At their core, the Galax GeForce RTX 5060 EX and the Gigabyte GeForce RTX 5060 Eagle OC share an identical silicon foundation: the same 3840 shading units, 120 TMUs, 48 ROPs, and 1750 MHz memory speed. Both also support Double Precision Floating Point, which is relevant for compute workloads but largely inconsequential for gaming. The base GPU clock is likewise locked at 2280 MHz on both cards, meaning out-of-the-box behavior before boost kicks in is perfectly matched.
The only differentiator within this group is the boost clock. The Gigabyte Eagle OC boosts to 2550 MHz versus the Galax EX's 2535 MHz — a gap of just 15 MHz, or roughly 0.6%. This translates into a marginal lead in derived metrics: the Eagle OC edges ahead with 19.58 TFLOPS of floating-point performance versus 19.47 TFLOPS, and a texture rate of 306 GTexels/s versus 304.2 GTexels/s. In practice, these differences fall well within the noise floor of real-world frame time variance and are unlikely to produce any measurable difference in gaming or GPU-compute benchmarks.

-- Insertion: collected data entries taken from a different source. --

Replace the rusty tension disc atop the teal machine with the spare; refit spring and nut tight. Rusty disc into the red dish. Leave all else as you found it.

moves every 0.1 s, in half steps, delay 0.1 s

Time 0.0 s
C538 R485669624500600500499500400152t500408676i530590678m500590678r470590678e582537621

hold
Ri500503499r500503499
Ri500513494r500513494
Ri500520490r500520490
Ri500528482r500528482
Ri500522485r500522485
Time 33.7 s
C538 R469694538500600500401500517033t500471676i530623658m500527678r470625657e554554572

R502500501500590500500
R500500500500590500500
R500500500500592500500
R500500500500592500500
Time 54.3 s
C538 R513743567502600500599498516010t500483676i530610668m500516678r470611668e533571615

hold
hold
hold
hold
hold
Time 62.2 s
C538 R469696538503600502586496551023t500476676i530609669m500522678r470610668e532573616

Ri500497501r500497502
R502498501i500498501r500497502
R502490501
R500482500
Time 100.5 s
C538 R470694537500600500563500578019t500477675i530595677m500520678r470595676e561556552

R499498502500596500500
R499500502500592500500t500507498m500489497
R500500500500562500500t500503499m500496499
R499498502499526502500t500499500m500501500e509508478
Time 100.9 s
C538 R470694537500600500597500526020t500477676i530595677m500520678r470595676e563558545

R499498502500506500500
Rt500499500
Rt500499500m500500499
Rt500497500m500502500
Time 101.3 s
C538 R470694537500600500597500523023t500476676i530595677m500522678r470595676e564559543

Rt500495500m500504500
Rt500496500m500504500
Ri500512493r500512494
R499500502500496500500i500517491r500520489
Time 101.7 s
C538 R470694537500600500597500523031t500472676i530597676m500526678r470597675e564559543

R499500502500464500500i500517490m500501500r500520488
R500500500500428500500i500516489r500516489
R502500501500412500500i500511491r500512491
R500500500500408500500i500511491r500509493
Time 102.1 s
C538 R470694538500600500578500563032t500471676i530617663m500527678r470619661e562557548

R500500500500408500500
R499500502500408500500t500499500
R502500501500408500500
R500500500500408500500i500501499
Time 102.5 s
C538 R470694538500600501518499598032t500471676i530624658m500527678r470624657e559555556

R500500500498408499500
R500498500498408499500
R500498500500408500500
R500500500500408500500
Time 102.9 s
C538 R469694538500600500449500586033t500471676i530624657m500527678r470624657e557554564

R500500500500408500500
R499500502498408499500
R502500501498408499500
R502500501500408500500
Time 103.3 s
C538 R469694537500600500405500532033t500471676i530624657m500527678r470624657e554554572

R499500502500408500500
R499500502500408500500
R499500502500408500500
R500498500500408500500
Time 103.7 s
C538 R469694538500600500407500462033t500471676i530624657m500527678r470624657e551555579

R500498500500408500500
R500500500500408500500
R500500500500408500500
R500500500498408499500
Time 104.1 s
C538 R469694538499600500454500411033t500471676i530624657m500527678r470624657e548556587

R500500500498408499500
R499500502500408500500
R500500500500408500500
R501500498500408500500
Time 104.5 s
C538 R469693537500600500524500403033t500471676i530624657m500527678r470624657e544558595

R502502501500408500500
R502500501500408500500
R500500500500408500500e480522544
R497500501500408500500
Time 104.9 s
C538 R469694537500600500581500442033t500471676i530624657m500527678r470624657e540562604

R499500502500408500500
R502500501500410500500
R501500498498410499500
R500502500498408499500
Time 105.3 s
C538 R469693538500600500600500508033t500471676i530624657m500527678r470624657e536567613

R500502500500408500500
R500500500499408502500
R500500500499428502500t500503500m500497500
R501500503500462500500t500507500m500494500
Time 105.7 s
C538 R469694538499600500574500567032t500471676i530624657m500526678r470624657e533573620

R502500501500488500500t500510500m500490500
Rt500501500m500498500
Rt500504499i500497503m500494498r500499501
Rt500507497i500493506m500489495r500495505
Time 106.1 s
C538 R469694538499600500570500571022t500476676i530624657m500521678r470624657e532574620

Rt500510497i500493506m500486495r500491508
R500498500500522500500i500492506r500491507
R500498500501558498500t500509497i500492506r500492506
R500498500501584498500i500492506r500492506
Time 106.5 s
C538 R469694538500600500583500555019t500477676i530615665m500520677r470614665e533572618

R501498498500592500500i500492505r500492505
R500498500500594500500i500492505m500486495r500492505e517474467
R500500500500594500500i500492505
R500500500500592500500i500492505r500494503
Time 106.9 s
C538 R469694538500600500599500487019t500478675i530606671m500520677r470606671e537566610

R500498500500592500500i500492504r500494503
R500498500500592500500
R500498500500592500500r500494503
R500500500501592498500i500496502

From a pure performance standpoint, the two cards are effectively tied. The Gigabyte Eagle OC holds a technical edge on paper thanks to its slightly higher turbo clock, but the margin is so slim that it will not manifest as a perceptible advantage in actual use. Buyers should look to other spec groups — cooling, memory capacity, power draw, or price — to differentiate between these two cards, as raw GPU performance alone offers no meaningful reason to choose one over the other.